« La politique peut encore changer des vies » Questions à Céline Braconnier

Les citoyens les plus précaires votent moins que la moyenne, mais gardent une conscience politique aiguë. Ils perçoivent que certains choix politiques peuvent avoir des répercussions directes sur leur quotidien.

Les précaires entretiennent-ils un rapport spécifique à la politique ?

Le premier effet de la précarité est de détourner des urnes : beaucoup de précaires ne votent pas et nombre d’entre eux ne sont pas même inscrits sur les listes électorales. L’enquête réalisée avec Nonna Mayer à l’occasion des élections de 2012 montre ainsi que la non-inscription et l’abstention des inscrits augmentent mécaniquement avec le niveau de précarité : chez les 20 % les plus vulnérables, elles sont en moyenne trois fois plus élevées que dans le reste de la population.

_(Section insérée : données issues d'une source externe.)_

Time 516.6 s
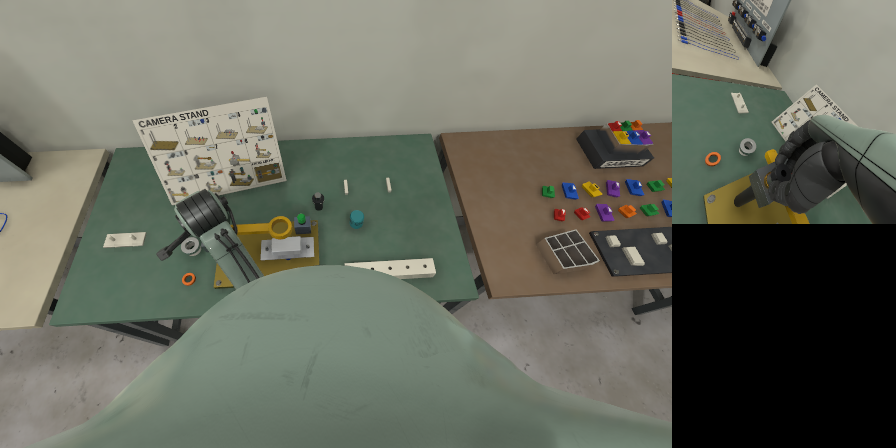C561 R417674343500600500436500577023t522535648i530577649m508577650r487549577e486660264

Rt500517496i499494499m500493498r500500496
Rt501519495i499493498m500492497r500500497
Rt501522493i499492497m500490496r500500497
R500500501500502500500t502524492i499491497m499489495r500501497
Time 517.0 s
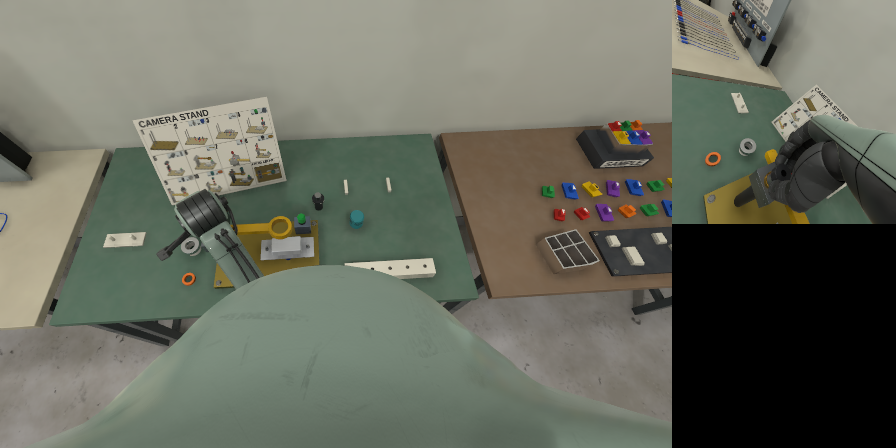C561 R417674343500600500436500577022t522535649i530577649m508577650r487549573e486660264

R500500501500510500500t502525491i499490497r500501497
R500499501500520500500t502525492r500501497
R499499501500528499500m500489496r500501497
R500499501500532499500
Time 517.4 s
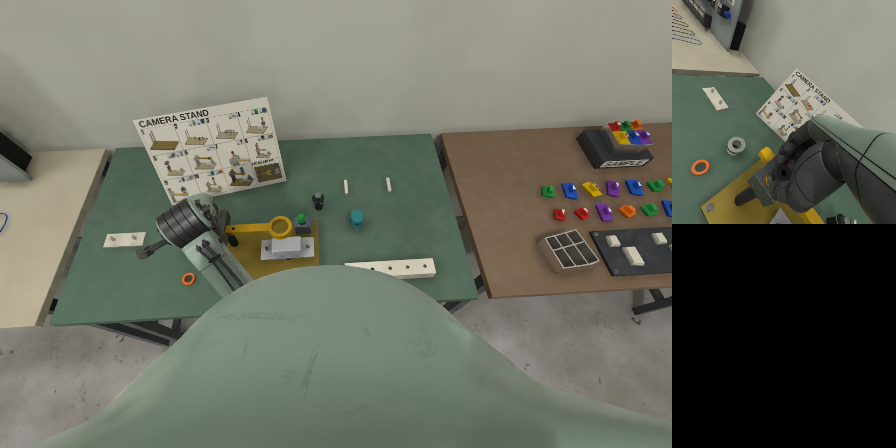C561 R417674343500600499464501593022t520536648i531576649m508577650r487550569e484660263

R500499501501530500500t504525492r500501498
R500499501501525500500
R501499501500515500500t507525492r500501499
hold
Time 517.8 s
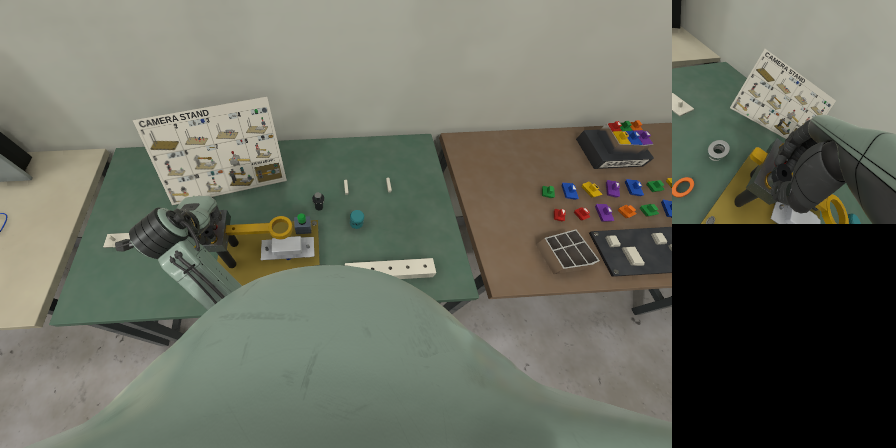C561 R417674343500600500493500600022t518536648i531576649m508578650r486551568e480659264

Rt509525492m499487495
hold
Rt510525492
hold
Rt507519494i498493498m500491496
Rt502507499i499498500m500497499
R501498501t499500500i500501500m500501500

Cela s’explique par le fait que la précarité prive largement de ce qui pousse vers les urnes : la confiance en soi, le sentiment de pouvoir être entendu. La procédure ajoute ses obstacles propres, notamment au stade de l’inscription qui constitue une étape administrative de l’accès à la citoyenneté électorale particulièrement discriminante pour les plus fragiles. Son coût est élevé quand on dépend des aides sociales ou du soutien d’associations caritatives et qu’on appréhende la fréquentation des guichets. Son calendrier est décalé par rapport à la phase la plus intensive de la campagne électorale (il faut s’être inscrit avant le 31 décembre de l’année précédant les élections pour pouvoir voter), ce qui laisse à l’écart ceux dont le quotidien est fait d’une lutte pour la survie et qui se projettent plus difficilement dans un avenir un peu lointain. Enfin, la précarité fait déménager : à la suite de la perte d’un emploi, d’une rupture conjugale, de la difficulté à payer le loyer, d’une expulsion. Autant de situations qui alimentent la mal-inscription, c’est-à-dire le fait d’être inscrit là où on n’habite plus. On sait aujourd’hui qu’elle constitue un facteur majeur d’abstention. 26 % des mal-inscrits n’ont voté à aucun des quatre tours de la séquence électorale de 2012, contre moins de 10 % de ceux qui pouvaient voter à proximité immédiate de leur domicile.